"We were in despair. We had flown halfway around the world to carry out this operation and everything depended on what happened in the next few seconds."
Walshe, who was 21, and Smith were among a remarkably diverse group of white activists - electricians, engineers, a telephonist, a seaman and several students from the London School of Economics (LSE) - recruited to travel to South Africa on a range of short missions in the 60s and 70s. Armed with toy tarantulas, fireworks and plastic buckets, they aimed to send the message that the ANC was still alive.
The mastermind was LSE student Ronnie Kasrils, who later served as a minister in the governments of Nelson Mandela and Thabo Mbeki.
This motley group of men and women, all now in their 60s, have spent the past week in South Africa being feted by the ANC, and have emerged as unsung heroes of the struggle against apartheid.
They are on a book tour to promote The London Recruits, which charts their covert exploits between 1967 and 1971 to revive resistance to apartheid in South Africa when the racist regime had jailed all the ANC's top leaders, including Mandela.
The apartheid regime thought it had stamped out resistance for good.
Mandela was in jail for life, having been convicted with the rest of the top leadership in 1964. Other senior figures had gone into exile.
Kasrils said: "The late 1960s were the bleakest period of the struggle against apartheid. The underground networks had been crushed, we had ceased to exist and the masses were intimidated.
"We needed to get a message of hope to the remnants of the movement and to the South African people. The London recruits filled a void right up until 1972 when the underground was rebuilt again."
Ken Keable, a 67-year-old electrical engineer who edited the book, said: "I had 1200 letters in a false-bottomed suitcase and had to go to the post office, buy 1200 stamps and post them all round Johannesburg.

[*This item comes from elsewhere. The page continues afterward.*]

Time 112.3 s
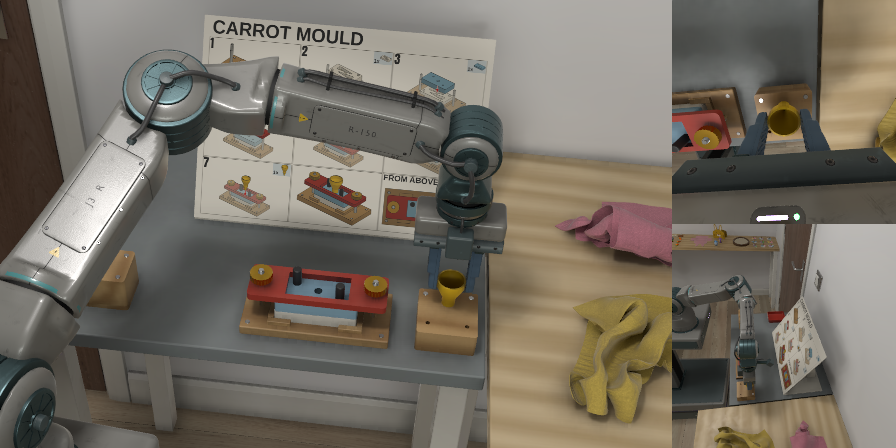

"They were letters of encouragement to the Indian community, which the apartheid government was trying to divert from the struggle.

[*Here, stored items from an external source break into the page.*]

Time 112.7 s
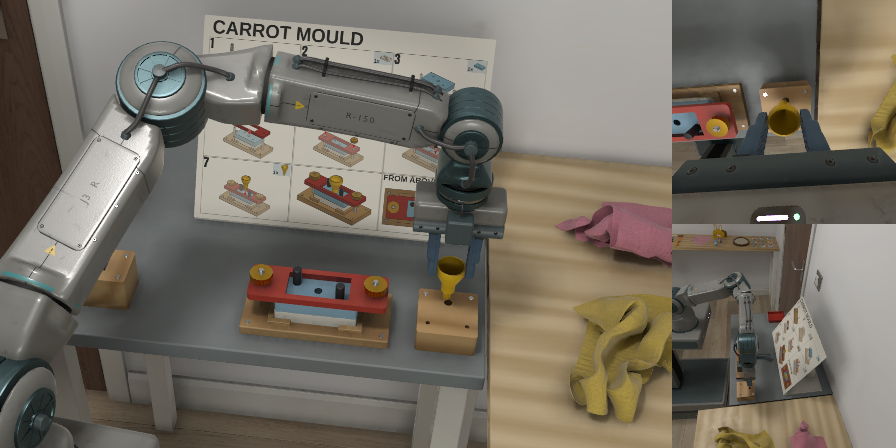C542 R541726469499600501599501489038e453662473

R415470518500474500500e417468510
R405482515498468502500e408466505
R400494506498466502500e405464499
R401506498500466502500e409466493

"We were protected by our white skins," said Keable, who was deeply shocked at the racial injustices he found. His next assignment, in 1970, was to plant the leaflet bombs.

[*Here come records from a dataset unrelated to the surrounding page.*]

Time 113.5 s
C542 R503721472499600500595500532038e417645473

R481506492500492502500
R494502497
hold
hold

As the buckets went off in strategic commuter sites, cassette recorders played messages, beginning "This is the voice of the ANC" and including songs by the ANC London choir.
"The London recruits set off leaflet distribution devices in five cities every year between 1967 and 1971."
Sean Hosey and Alex Moumbaris were both captured. Some of the London recruits were active into the 1980s, including the owners of Africa Hinterland, a tourist company whose owners, over several years, carried an estimated 40 tonnes of weapons for the ANC in the floor of an overland vehicle. The story has been made into a film, Secret Safari.
Keable says the book is a call for greater international solidarity. "All the London Recruits could have said apartheid is wrong but it's not my problem, but none of them did. International solidarity is something we need more and more of now, for the people of Palestine or for the people of Saudi Arabia."
Walshe echoes his call but has not forgotten his other priority during his upcoming four-week holiday - finding the hotel maid.
"She was about our age and black. Pete and I were so shocked when she came across us in the hotel room that all we could think to do was the ANC salute. We were supposed to be as white as can be.
"We were not supposed even to talk to any black people during our visit. Instead we told her everything and our operation grew from two people to three. We said goodbye with a kiss, which was about as illegal as you could get in those days. I would love to meet her again."